FORMACIÓN DEL COFRADE                                                                                          

FICHA - 9 -

             Permitidme lo primero de todo que os salude de corazón a todos cada uno de los que formáis la Cofradía de las Siete Palabras de Jesús en la Cruz. A algunos de vosotros os saludé por primera vez con motivo de la fiesta de la Exaltación de la Santa Cruz, a otros os he ido conociendo durante estos últimos meses, a los demás espero veros y saludaros durante las próximas semanas en las que la actividad de nuestra Cofradía crecerá en intensidad.

            Es asombrosa la rapidez con la que transcurre el tiempo. Hace menos de dos meses el gozoso anuncio de los ángeles resonaba con fuerza en el silencio de la noche. Con emoción nos asomábamos a la cueva de Belén para adorar, de rodillas, junto con María y José, al recien nacido. En la mirada de este niño envuelto en pañales pudimos contemplar una vez más el insondable misterio de un Dios que nos ama tanto que nos dio aquello que más quería, a su Hijo único. De este modo, el amor eterno de Dios ponía su morada en este mundo y en el corazón de cada hombre, comenzando así una singular historia de donación.

            Toda la vida de Jesucristo fue un supremo acto de donación y amor a su Padre y a todos los hombres. Belén y el Calvario son los lugares privilegiados para aprender a amar: el primero señala el inicio de esa donación de Dios en Cristo, el segundo establece su máxima expresión.

            Por ello os invito a vivir con intensidad ese tiempo de gracia que es la Cuaresma, así podremos celebrar con mayor fruto los misterios de la Pasión, Muerte y Resurrección del Señor.

            Contemplemos a Cristo en la Cruz y aprendamos de Él lo que significa amar de verdad. Él no nos redimió con promesas, con sentimientos de compresnión o deseos de entrega, ni tampoco con la grandielocuencia de sus palabras. Él quiso demostrárnoslo amándonos con hechos concretos: haciéndose hombre, viviendo y sufriendo nuestra condición humana, dándose a sí mismo por amor a su Padre y a cada uno de nosotors, obedeciendo, perdonando...

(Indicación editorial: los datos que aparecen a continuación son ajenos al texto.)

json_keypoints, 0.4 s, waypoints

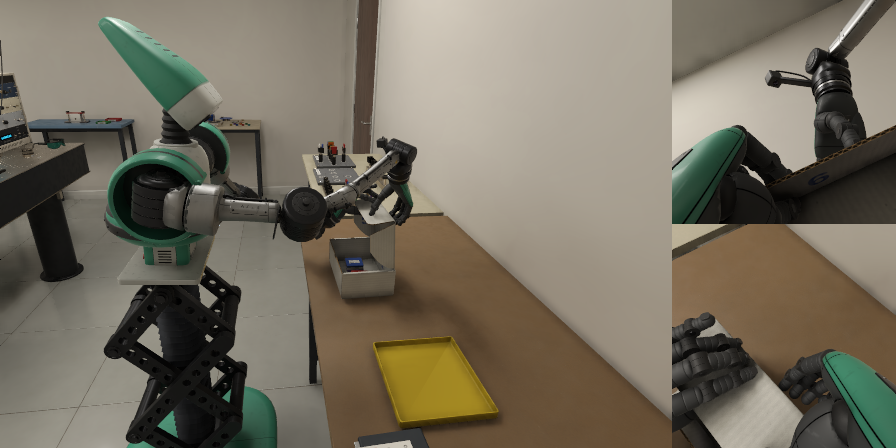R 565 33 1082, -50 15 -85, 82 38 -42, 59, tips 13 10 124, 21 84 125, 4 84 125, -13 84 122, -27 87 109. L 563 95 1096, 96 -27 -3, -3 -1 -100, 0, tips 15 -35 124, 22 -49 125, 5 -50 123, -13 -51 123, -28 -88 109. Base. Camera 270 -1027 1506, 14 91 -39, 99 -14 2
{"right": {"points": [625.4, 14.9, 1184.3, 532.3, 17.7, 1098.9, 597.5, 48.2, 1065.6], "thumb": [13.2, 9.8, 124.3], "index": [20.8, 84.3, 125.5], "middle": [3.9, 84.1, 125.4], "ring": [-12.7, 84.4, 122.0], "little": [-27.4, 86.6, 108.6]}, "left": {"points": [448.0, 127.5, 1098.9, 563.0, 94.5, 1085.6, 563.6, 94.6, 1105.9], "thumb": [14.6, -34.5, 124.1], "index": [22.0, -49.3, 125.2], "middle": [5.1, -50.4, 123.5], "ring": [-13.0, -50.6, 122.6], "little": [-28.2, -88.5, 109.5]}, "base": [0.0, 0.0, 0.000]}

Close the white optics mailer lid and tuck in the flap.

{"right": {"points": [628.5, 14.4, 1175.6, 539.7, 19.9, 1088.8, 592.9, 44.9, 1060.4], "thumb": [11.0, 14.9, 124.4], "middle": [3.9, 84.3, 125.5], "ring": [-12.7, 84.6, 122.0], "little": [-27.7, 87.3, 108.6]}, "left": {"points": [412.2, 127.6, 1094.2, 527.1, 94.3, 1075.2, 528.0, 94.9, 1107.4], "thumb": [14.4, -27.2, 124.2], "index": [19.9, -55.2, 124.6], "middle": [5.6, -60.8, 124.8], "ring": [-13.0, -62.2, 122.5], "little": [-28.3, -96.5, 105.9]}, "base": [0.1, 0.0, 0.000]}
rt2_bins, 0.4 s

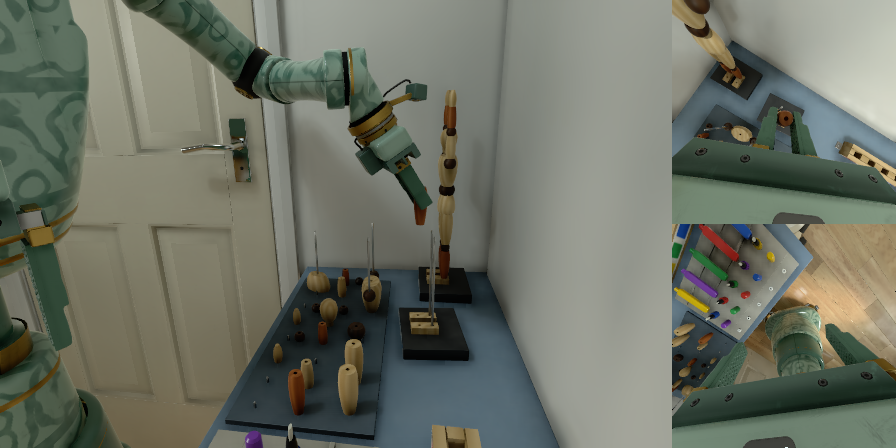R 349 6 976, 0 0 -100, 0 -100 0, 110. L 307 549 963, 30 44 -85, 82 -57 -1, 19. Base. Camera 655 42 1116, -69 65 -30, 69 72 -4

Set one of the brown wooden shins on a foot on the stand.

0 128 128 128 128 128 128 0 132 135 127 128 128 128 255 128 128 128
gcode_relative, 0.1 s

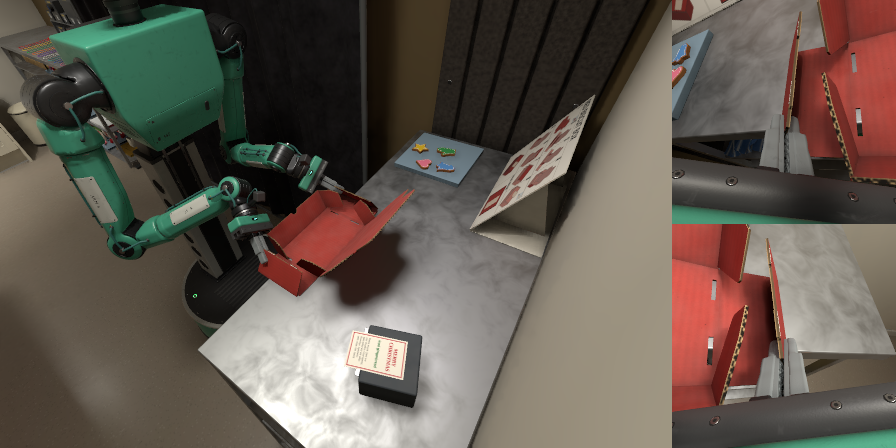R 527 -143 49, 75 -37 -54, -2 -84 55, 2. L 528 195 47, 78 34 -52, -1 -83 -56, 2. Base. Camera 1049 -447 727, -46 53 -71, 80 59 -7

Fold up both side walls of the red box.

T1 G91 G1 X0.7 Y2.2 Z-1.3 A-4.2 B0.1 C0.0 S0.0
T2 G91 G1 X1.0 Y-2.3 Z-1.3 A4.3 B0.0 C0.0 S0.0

            Si nosotros seguimos su ejemplo e intentamos amar de la misma manera participaremos un día de su resurrección. No olvidemos que la resurrección de Jesús de entre los muertos está en el centro de nuestra fe y debe configurar toda nuestra vida cristiana. Lamentablemente, muchos cristianos saben cómo vivir la Cuaresma o el Adviento y, sin embargo, no saben en que consiste la Pascua. Es un hecho bien sencillo: si hemos resucitado con Cristo, hemos de vivir guiados por el Espíritu. Es decir, hay que abndonar las malas obras y dejarse conducir por la vida nueva que nos trae Jesucristo. Por la muerte de Jesús en la cruz fuimos liberados del pecado; por su Resurrección hemos sido hechos hijos de Dios.

            Ojalá que, durante los días santos de Cuaresma y Pascua, y con la ayuda de Dios, todos aprendamos un poco más a amar a Cristo y a nuestros hermanos como Él nos amó en la Cruz: con la entrega total y permanente de nosotros mismos. No temamos, por tanto, crucificar con Cristo nuestros egoísmos y nuestro pecado para que podamos repetir con San Pablo: no vivo yo, sino que es Cristo quien vive en mí (cf. Gal 2, 19-20)

 

¡FELIZ PASCUA DE RESURRECCIÓN!

 

MARIO MUÑOZ BARRANCO (Capellán)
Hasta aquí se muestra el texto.